Enrile rightly said that even if the peso accounts were commingled, they should have been declared. Ditto with the foreign deposits. “Are we now to say that this Constitutional command is limited to a public official’s assets or deposits in local currency?” asked Enrile. “If so, would we not be saying, in effect, that the Constitution allows something less than a full, honest, and complete disclosure?”

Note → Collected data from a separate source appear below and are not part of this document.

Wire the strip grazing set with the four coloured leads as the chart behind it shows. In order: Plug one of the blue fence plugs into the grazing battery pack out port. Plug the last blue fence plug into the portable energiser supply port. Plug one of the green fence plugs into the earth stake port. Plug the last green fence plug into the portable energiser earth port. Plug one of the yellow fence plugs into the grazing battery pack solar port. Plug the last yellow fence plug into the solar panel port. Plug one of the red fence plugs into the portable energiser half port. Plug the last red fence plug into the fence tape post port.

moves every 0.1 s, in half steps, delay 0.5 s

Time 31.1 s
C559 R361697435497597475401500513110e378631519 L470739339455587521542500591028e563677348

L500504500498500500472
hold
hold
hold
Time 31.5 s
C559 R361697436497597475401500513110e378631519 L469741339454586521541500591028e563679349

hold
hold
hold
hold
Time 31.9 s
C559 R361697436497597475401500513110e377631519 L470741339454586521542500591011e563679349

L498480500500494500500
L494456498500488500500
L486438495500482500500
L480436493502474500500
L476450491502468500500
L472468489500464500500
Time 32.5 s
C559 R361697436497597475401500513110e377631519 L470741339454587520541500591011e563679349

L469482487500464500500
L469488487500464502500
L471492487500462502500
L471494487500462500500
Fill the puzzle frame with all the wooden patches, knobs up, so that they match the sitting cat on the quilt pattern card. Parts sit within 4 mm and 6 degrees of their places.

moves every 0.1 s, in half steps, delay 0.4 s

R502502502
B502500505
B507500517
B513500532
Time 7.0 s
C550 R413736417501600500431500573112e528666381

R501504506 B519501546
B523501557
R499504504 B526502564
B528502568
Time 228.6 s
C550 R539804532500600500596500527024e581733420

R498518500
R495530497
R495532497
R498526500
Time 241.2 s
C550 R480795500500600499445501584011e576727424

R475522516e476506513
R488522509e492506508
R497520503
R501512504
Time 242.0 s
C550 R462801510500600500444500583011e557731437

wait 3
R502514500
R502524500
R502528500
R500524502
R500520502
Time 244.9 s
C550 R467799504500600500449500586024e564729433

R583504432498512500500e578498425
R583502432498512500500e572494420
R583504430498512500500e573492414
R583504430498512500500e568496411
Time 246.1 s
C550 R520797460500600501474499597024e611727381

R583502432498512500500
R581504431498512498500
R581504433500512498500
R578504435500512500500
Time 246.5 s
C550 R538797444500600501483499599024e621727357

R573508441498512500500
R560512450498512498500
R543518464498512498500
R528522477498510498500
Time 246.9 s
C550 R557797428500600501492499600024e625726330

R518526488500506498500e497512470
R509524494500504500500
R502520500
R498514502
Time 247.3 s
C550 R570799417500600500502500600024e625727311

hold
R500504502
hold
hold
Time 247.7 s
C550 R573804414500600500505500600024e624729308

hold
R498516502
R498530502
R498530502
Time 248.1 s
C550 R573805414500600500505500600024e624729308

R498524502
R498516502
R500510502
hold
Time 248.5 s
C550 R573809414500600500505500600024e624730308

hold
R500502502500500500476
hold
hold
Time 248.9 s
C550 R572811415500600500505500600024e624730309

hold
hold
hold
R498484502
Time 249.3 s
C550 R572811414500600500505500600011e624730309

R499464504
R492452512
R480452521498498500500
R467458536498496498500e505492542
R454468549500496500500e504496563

Other public officials of course have done likewise, and even worse, and Enrile wondered aloud why Corona should be judged harshly for something others regularly do with impunity, perhaps including the congressmen who had impeached Corona, many of whom, according to a report by journalist Malou Mangahas, had never filed at all their statements of assets, liabilities, and net worth? But a judgment had to be rendered if only “to uphold the law and sound public policy,” as Enrile said. Other public officials have been punished and removed from office for lesser offenses. The highest judge of the land should not be immune from the exacting standards of justice and public comportment.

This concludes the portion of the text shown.